Today we reflect on the meanings of Memorial Day.  Not much RP advice, more life advice.

I am the grandson of a veteran.  Many of my family members have taken up the call to arms, and during the time we have been able to call ourselves Americans I have had family members in most of our conflicts.  As a historian and as one who has witnessed the sacrifices of war first and second-hand, I feel a bit of reflection is in order.

Today I decided to quote a passage I find particularly compelling from an address made by Senator Joseph B. Foraker (R - Ohio, 1897-1909), on Memorial Day May 30th 1905.  Though over a century has passed and the full address covers ruminations on the Spanish-American and Civil War, the below passage has always made me think of all men who have served.  I hope to hear from you your personal reflections on service if you wish to include them.  No sign-off... I will let the words speak for themselves.




THE UNION SOLDIERS

The men of other wars showed bravery, heroism and capacity for great deeds, and all added glory to our flag, honor to our name and renown to our arms, but no men since our independence was established have done so much for the American people as the men of the Union Army. They were mere boys, most of them yet in their teens, and all of the more than two millions who were enlisted, except less than 50,000, were under twenty-five years of age. But, measured by their work and its far-reaching consequences, they belong among the truly great men of history.

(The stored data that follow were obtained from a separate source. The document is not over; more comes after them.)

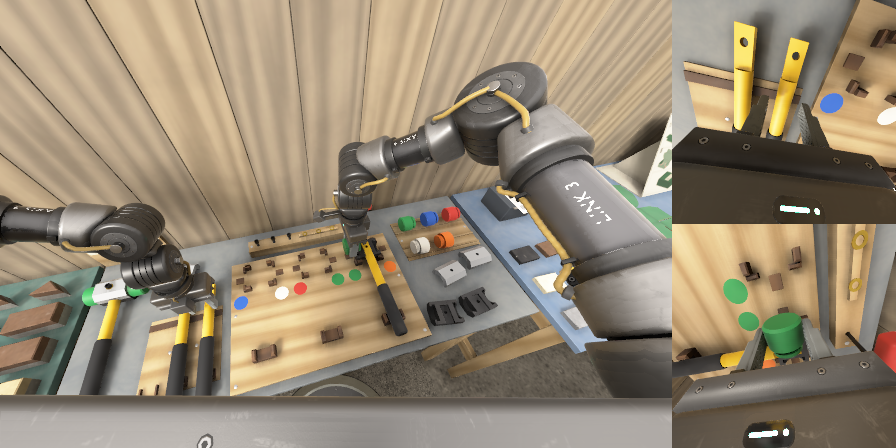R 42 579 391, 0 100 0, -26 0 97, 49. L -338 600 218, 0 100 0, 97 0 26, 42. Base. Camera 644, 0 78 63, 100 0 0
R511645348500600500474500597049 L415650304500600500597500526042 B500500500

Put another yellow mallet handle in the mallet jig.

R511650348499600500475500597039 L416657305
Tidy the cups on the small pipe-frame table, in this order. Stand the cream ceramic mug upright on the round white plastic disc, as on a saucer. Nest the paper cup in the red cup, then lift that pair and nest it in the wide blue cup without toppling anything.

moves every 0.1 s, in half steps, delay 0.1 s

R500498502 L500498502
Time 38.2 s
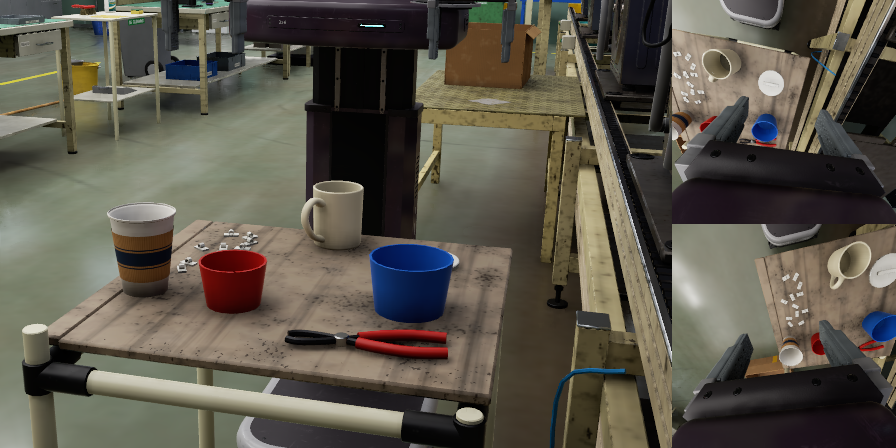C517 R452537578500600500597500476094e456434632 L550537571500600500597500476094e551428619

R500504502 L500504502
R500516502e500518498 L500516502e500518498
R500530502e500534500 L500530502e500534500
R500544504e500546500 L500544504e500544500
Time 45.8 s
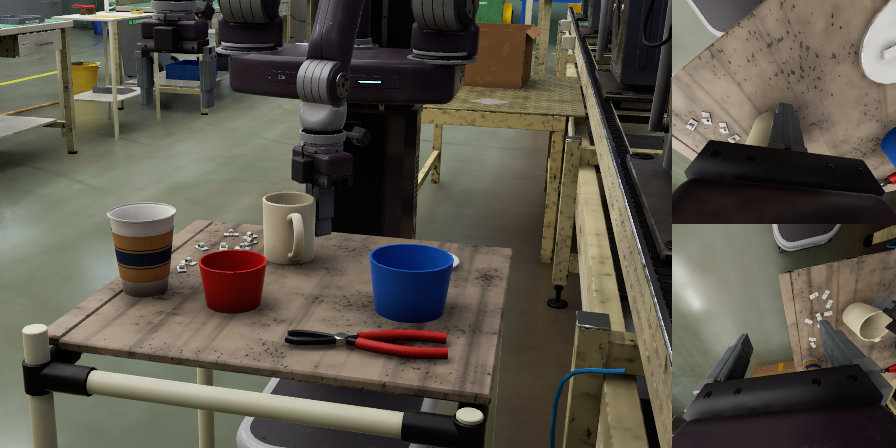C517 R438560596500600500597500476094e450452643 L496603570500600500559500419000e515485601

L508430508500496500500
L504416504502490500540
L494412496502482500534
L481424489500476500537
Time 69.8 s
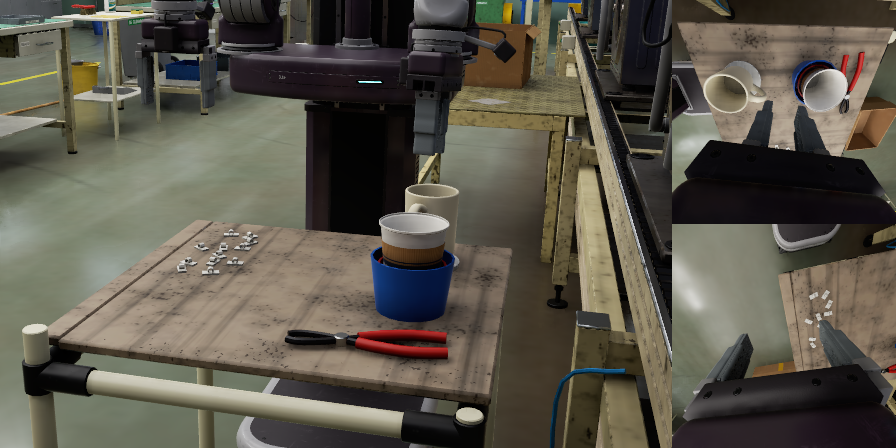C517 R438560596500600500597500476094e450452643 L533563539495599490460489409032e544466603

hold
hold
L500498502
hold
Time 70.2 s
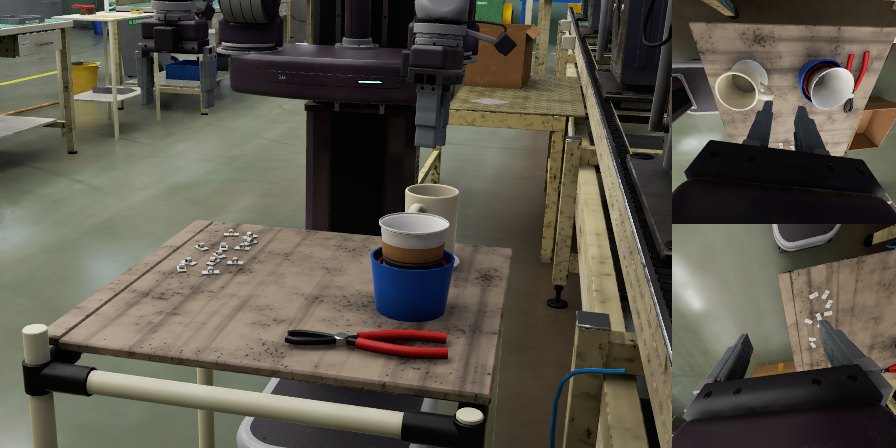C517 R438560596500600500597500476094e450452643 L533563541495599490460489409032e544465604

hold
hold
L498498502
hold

Through good report and bad, victory and defeat, summer and winter, sunshine and storm, they unflinchingly and uncomplainingly met every requirement of the great task that fell upon them. No hardship was too severe for them to undergo, no loss was too heavy for them to bear, no sacrifice to comfort, or blood, or life was too great for them to make. They laid all unsparingly upon their country's altar, and behold the result--this mighty Nation, so full of honour and so full of promise. Only the shortcomings of ourselves, or of those who are to come after us can bring their work to naught. Our presence here to-day is our pledge that it shall not fail through fault of ours, for we have come, not only to strew flowers on their graves, recount their deeds, extol their virtues, and pay tribute to their memory, but also that we may study the lessons they taught, and by these sacred and beautiful ceremonies consecrate ourselves anew to the great duty of perpetuating what they preserved. May God give us wisdom and courage to do our duty as well as they did theirs. If so, the Union they saved and the institutions they perfected will endure for long ages to come, and with passing years bear ever-increasing blessings to humanity.